Pacific Coast Collective (May 2, 2012)
Paul Wellman

Santa Barbara police and federal agents executed four search warrants Wednesday and Thursday during what authorities say is part of a region-wide crackdown on illegal marijuana operations. The raids at dispensaries and houses included the seizure of money, property, and weed, but no arrests were made. Local officers assisted in the operation headed by the United States Attorney’s Office, the Drug Enforcement Administration, and the Internal Revenue Service.

On Wednesday, a search warrant was carried out at Pacific Coast Collective on 331 North Milpas Street. The home of its suspected operator — Jeff Restivo, who’s being prosecuted on marijuana-related charges in a separate case involving the dispensary — was also visited by law enforcement personnel.

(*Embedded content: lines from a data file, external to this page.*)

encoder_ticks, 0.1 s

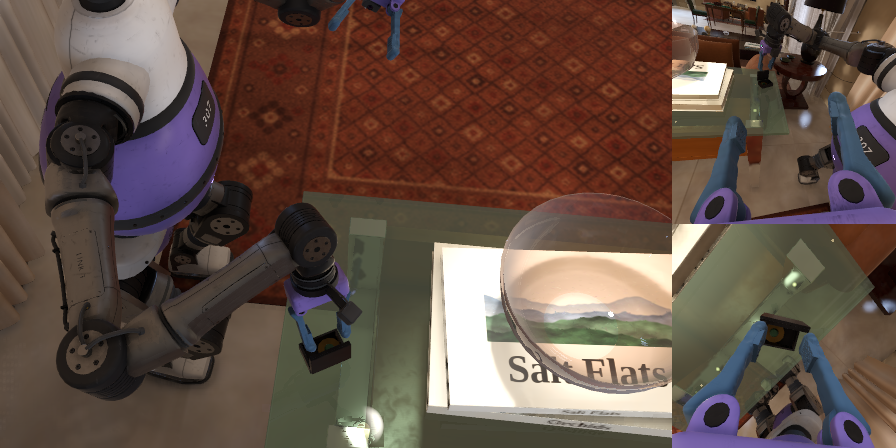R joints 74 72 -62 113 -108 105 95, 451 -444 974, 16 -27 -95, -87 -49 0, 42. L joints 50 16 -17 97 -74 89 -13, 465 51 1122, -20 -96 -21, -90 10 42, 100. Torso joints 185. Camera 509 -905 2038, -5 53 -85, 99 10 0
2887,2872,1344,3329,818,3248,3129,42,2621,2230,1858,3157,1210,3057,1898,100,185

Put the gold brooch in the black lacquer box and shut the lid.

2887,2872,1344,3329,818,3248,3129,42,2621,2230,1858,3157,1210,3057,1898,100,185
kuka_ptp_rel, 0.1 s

On Thursday, Miramar Collective on Ortega Hill Road in Summerland was raided. Its owner, according to a spokesperson for the the U.S. Attorney’s Office, is currently being prosecuted in Santa Barbara on state narcotics charges. A search warrant was also executed at “an indoor marijuana farm on East Haley in Santa Barbara, where substandard and unpermitted electrical equipment has been used,” the spokesperson said.

“In conjunction with the filing of the asset forfeiture complaints,” the spokesperson explained, “letters were mailed out yesterday to the property owners and operators of 10 additional marijuana stores that are either currently operating or were recently closed — six in Santa Barbara, three in Goleta, and one in Summerland. All known marijuana stores in Santa Barbara County are now the subject of federal enforcement actions,” he said.

Sergeant Riley Harwood, spokesperson for the Santa Barbara Police Department, said in a prepared statement that the SBPD has looked into citizen complaints against storefront marijuana dispensaries since 2009. “Detectives have used a variety of means to investigate these locations,” he said, “including interviewing customers, conducting undercover purchases of marijuana, and searching facilities. In every instance thus far,” he went on, “their investigations revealed that these storefronts were operating as for-profit business enterprises, conducting retail sales to customers, or ‘members,’ and purchasing from wholesale vendors bulk quantities of marijuana grown outside of the region.”

This, Harwood said, conflicts with California law and falls beyond the scope of exemptions set forth in Proposition 215 and Senate Bill 420. And such operations, he went on, are contrary to the California Attorney General’s Guidelines for the “Security and Non-Diversion of Marijuana Grown for Medicinal Use”

Investigations within the city limits have resulted in the closure of five dispensaries and criminal charges being filed against their owners and/or operators, Harwood said. Three of the cases resulted in convictions. Two are still working their way through courts. “We will work within the law and we will aggressively enforce the law,” Police Chief Cam Sanchez said in a press release.